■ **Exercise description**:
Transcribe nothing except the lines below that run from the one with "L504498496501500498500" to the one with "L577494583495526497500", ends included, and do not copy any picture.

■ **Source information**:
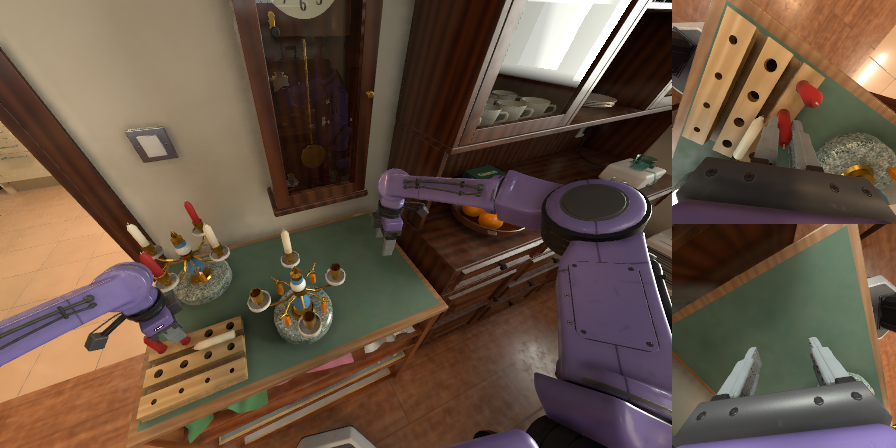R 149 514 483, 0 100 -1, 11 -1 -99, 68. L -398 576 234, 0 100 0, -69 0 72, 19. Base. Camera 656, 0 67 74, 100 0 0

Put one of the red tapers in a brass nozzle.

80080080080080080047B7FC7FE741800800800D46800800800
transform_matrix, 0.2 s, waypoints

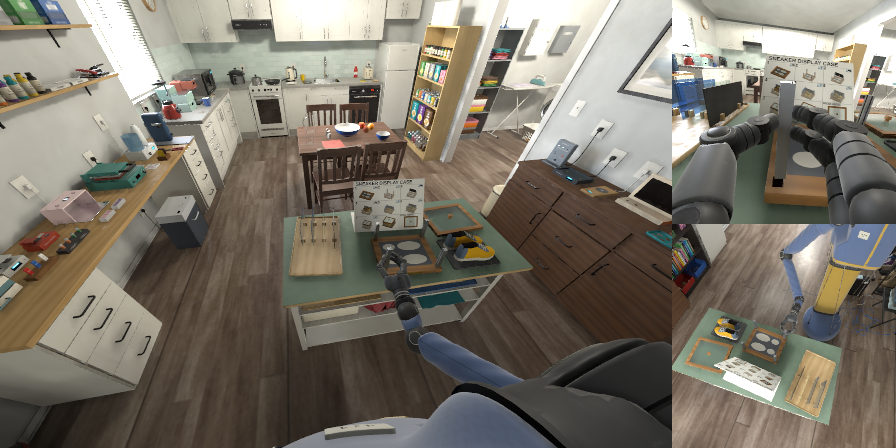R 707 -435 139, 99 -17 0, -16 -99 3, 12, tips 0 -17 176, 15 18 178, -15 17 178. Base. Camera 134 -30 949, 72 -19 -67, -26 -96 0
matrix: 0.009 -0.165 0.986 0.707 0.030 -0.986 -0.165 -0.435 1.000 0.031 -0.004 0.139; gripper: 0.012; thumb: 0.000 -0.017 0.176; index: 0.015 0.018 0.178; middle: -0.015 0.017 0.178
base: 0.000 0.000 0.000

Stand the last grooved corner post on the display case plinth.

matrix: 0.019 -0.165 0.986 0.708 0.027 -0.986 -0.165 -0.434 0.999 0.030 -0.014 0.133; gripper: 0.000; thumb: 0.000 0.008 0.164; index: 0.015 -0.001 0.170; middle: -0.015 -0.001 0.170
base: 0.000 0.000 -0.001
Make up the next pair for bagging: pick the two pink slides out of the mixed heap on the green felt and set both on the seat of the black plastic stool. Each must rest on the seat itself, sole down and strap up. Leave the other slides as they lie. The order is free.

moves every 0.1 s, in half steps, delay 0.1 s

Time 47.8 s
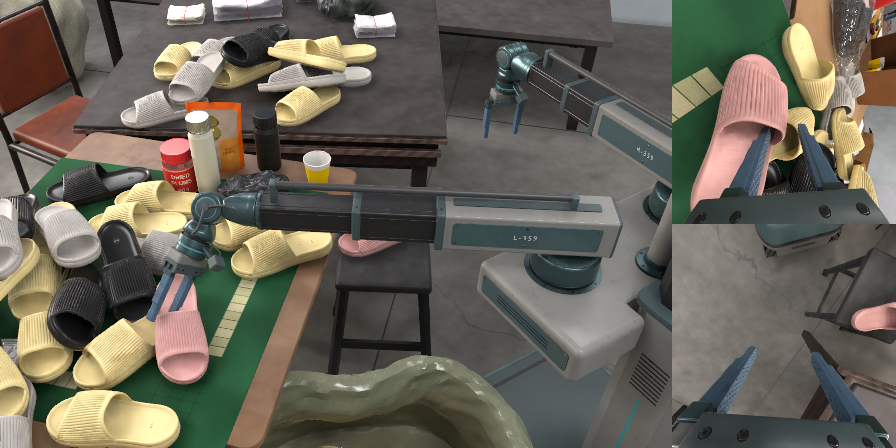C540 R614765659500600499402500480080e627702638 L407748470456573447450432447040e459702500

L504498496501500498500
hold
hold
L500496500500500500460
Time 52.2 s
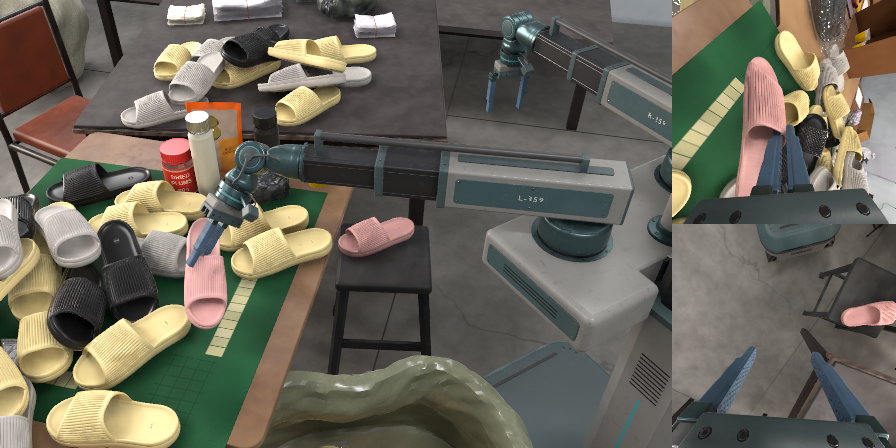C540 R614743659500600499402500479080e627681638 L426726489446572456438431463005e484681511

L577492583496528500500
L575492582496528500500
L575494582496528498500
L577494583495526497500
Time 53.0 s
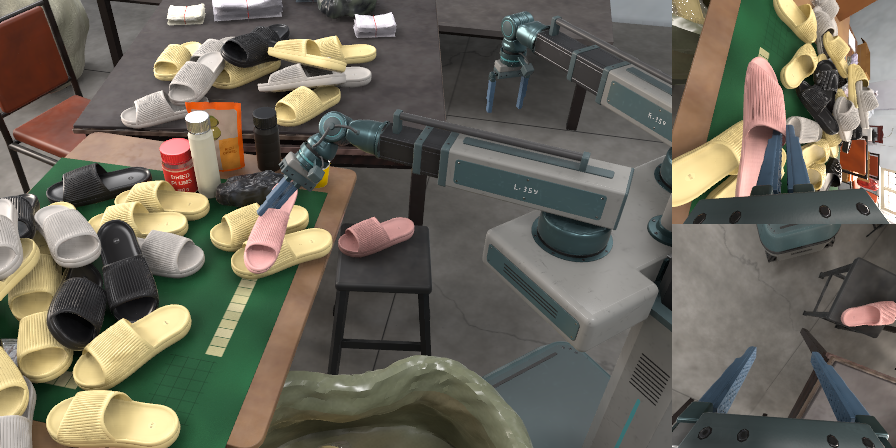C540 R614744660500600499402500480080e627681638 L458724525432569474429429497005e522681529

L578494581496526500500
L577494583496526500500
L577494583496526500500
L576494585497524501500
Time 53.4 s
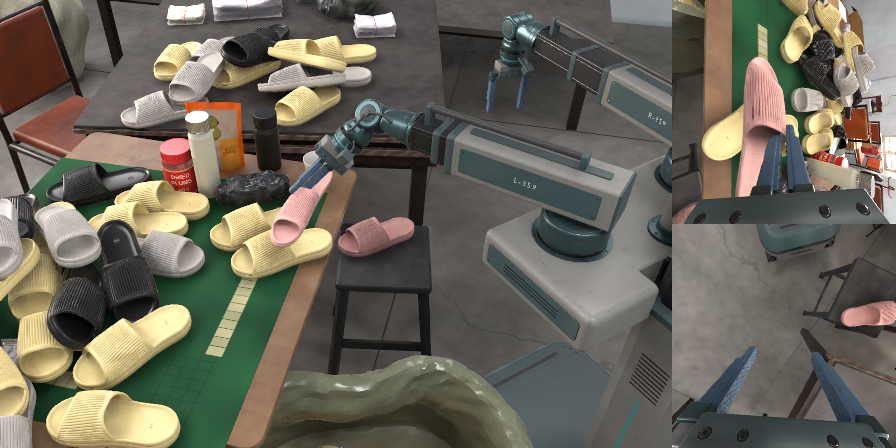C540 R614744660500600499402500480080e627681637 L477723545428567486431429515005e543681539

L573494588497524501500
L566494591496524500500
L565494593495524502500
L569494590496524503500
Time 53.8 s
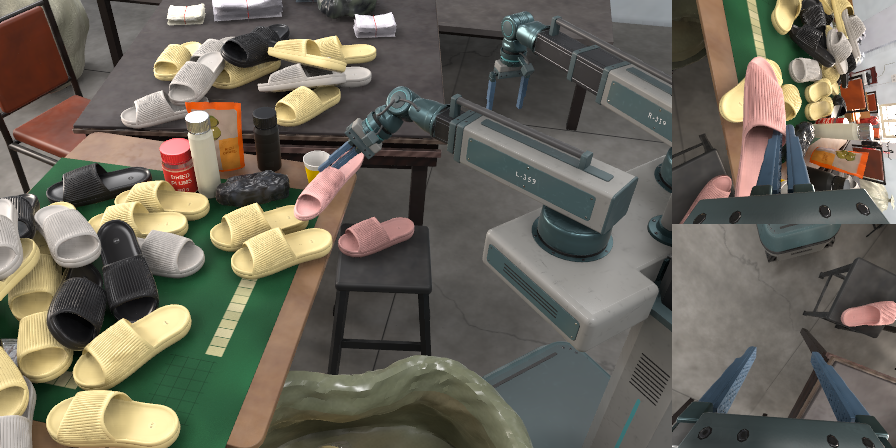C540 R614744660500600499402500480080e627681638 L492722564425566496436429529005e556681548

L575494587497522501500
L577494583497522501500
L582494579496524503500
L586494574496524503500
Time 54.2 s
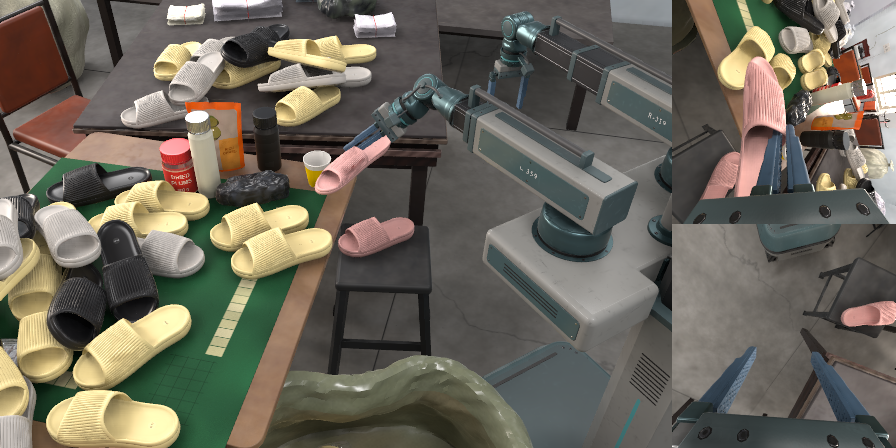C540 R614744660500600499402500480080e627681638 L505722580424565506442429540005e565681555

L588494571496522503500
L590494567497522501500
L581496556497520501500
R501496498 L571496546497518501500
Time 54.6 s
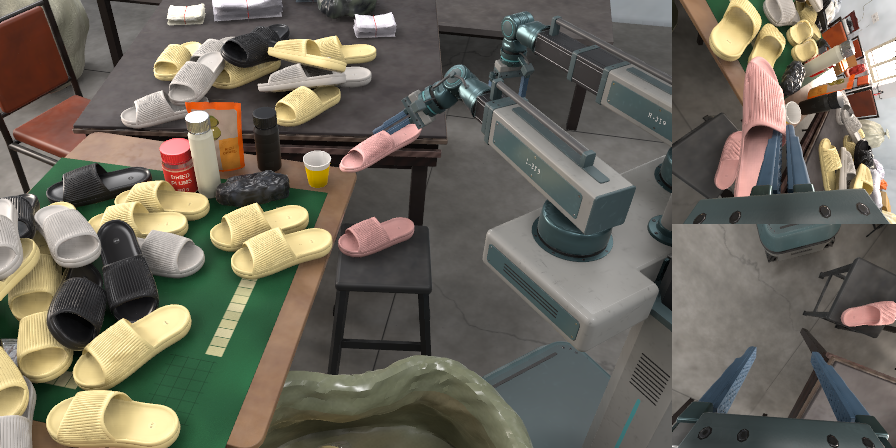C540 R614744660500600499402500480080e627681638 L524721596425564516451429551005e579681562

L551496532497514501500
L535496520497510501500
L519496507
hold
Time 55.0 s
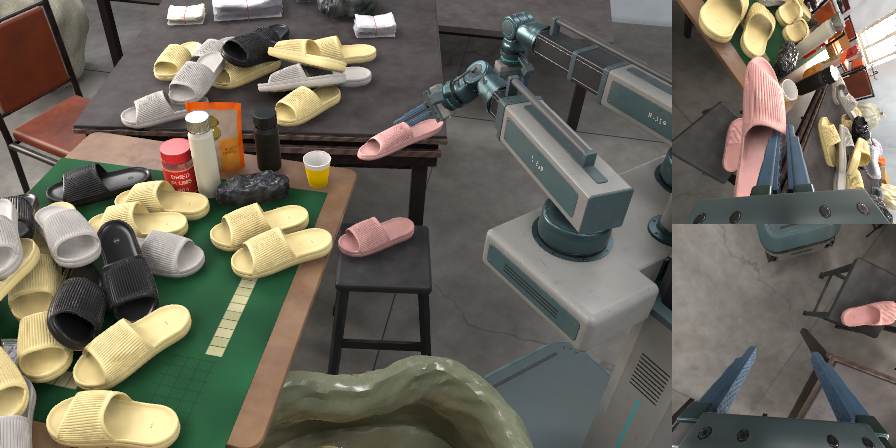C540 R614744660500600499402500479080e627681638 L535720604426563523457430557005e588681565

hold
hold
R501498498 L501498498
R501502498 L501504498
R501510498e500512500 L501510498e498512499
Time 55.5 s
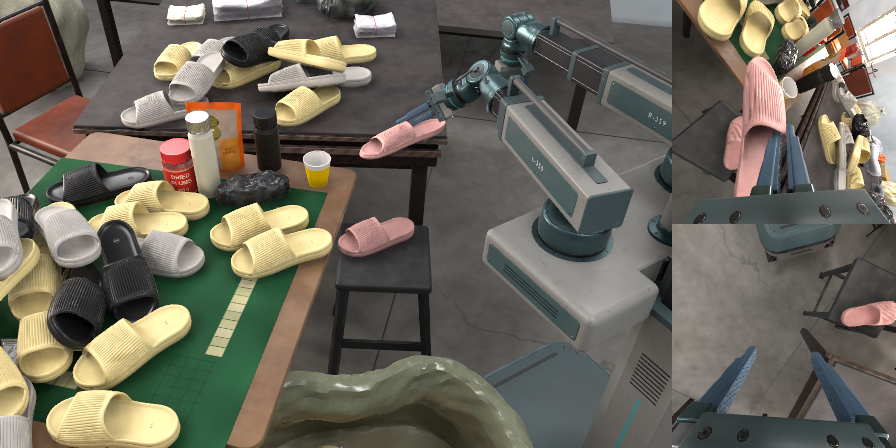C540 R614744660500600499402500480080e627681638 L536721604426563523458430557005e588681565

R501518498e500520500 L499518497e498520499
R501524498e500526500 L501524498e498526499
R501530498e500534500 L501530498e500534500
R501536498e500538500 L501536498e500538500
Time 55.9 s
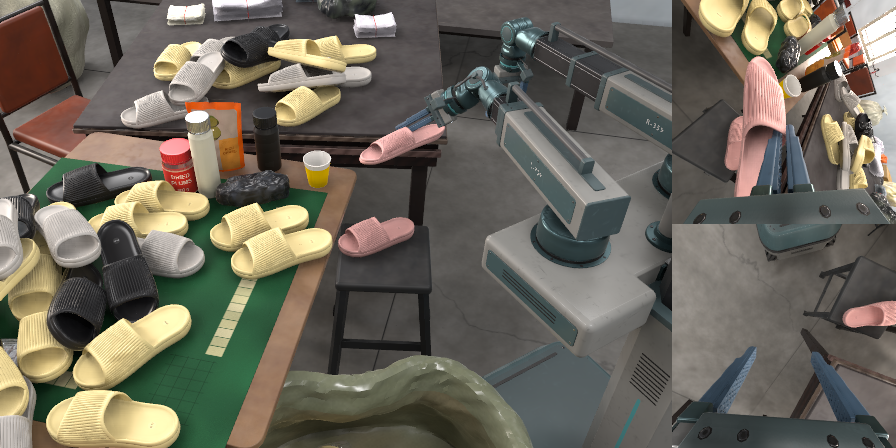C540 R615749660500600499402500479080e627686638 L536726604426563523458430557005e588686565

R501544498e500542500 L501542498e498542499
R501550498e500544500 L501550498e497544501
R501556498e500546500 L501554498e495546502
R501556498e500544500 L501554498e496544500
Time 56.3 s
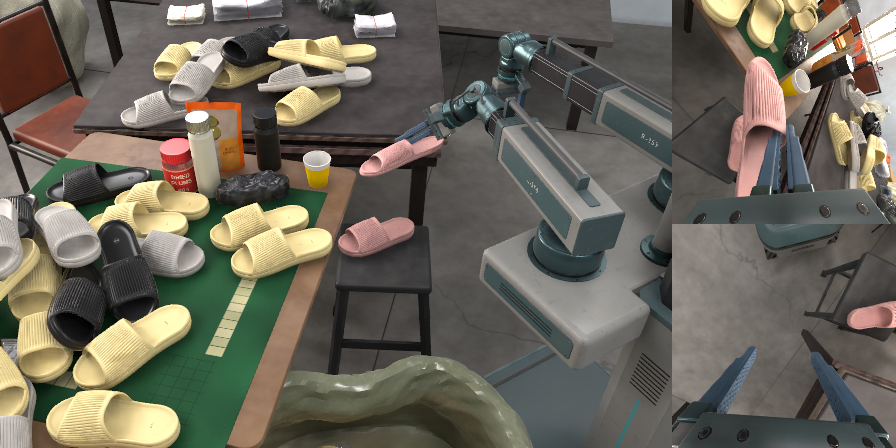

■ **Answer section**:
L504498496501500498500
hold
hold
L500496500500500500460
Time 52.2 s
C540 R614743659500600499402500479080e627681638 L426726489446572456438431463005e484681511

L577492583496528500500
L575492582496528500500
L575494582496528498500
L577494583495526497500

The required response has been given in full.